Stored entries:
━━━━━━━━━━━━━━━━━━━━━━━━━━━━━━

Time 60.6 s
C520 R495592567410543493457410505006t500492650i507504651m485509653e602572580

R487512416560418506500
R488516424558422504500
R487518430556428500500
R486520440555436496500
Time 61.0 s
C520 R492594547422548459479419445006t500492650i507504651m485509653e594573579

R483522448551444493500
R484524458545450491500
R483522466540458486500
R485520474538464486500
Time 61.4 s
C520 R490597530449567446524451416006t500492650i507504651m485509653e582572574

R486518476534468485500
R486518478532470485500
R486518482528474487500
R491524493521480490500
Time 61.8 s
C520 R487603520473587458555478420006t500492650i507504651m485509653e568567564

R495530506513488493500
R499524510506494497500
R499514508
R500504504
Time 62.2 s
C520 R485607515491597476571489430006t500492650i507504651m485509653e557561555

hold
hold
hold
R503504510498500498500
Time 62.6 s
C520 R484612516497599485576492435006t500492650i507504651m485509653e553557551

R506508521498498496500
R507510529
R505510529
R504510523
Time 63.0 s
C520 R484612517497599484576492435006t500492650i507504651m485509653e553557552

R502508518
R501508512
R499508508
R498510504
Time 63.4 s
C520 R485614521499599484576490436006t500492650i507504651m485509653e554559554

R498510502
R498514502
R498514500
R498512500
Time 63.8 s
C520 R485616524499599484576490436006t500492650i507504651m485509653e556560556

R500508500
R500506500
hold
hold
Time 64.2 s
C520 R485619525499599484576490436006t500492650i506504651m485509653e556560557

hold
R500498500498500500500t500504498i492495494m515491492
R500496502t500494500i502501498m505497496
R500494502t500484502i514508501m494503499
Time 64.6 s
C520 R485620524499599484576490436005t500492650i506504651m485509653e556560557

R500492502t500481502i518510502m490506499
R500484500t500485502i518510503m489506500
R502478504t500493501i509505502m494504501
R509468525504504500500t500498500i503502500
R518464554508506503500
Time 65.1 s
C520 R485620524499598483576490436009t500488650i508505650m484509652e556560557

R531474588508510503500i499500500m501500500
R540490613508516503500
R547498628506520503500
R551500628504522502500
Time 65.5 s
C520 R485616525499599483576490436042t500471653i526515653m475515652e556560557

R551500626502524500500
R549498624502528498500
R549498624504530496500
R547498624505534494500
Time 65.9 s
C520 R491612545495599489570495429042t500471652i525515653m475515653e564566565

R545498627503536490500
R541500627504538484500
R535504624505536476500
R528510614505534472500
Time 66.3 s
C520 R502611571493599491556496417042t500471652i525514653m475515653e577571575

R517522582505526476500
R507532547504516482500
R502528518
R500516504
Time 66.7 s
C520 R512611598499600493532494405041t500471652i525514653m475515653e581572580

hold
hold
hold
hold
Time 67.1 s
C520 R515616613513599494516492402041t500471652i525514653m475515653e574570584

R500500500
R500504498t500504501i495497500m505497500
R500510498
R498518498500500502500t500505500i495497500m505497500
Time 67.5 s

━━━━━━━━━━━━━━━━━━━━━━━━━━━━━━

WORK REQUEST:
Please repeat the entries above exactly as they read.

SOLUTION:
Time 60.6 s
C520 R495592567410543493457410505006t500492650i507504651m485509653e602572580

R487512416560418506500
R488516424558422504500
R487518430556428500500
R486520440555436496500
Time 61.0 s
C520 R492594547422548459479419445006t500492650i507504651m485509653e594573579

R483522448551444493500
R484524458545450491500
R483522466540458486500
R485520474538464486500
Time 61.4 s
C520 R490597530449567446524451416006t500492650i507504651m485509653e582572574

R486518476534468485500
R486518478532470485500
R486518482528474487500
R491524493521480490500
Time 61.8 s
C520 R487603520473587458555478420006t500492650i507504651m485509653e568567564

R495530506513488493500
R499524510506494497500
R499514508
R500504504
Time 62.2 s
C520 R485607515491597476571489430006t500492650i507504651m485509653e557561555

hold
hold
hold
R503504510498500498500
Time 62.6 s
C520 R484612516497599485576492435006t500492650i507504651m485509653e553557551

R506508521498498496500
R507510529
R505510529
R504510523
Time 63.0 s
C520 R484612517497599484576492435006t500492650i507504651m485509653e553557552

R502508518
R501508512
R499508508
R498510504
Time 63.4 s
C520 R485614521499599484576490436006t500492650i507504651m485509653e554559554

R498510502
R498514502
R498514500
R498512500
Time 63.8 s
C520 R485616524499599484576490436006t500492650i507504651m485509653e556560556

R500508500
R500506500
hold
hold
Time 64.2 s
C520 R485619525499599484576490436006t500492650i506504651m485509653e556560557

hold
R500498500498500500500t500504498i492495494m515491492
R500496502t500494500i502501498m505497496
R500494502t500484502i514508501m494503499
Time 64.6 s
C520 R485620524499599484576490436005t500492650i506504651m485509653e556560557

R500492502t500481502i518510502m490506499
R500484500t500485502i518510503m489506500
R502478504t500493501i509505502m494504501
R509468525504504500500t500498500i503502500
R518464554508506503500
Time 65.1 s
C520 R485620524499598483576490436009t500488650i508505650m484509652e556560557

R531474588508510503500i499500500m501500500
R540490613508516503500
R547498628506520503500
R551500628504522502500
Time 65.5 s
C520 R485616525499599483576490436042t500471653i526515653m475515652e556560557

R551500626502524500500
R549498624502528498500
R549498624504530496500
R547498624505534494500
Time 65.9 s
C520 R491612545495599489570495429042t500471652i525515653m475515653e564566565

R545498627503536490500
R541500627504538484500
R535504624505536476500
R528510614505534472500
Time 66.3 s
C520 R502611571493599491556496417042t500471652i525514653m475515653e577571575

R517522582505526476500
R507532547504516482500
R502528518
R500516504
Time 66.7 s
C520 R512611598499600493532494405041t500471652i525514653m475515653e581572580

hold
hold
hold
hold
Time 67.1 s
C520 R515616613513599494516492402041t500471652i525514653m475515653e574570584

R500500500
R500504498t500504501i495497500m505497500
R500510498
R498518498500500502500t500505500i495497500m505497500
Time 67.5 s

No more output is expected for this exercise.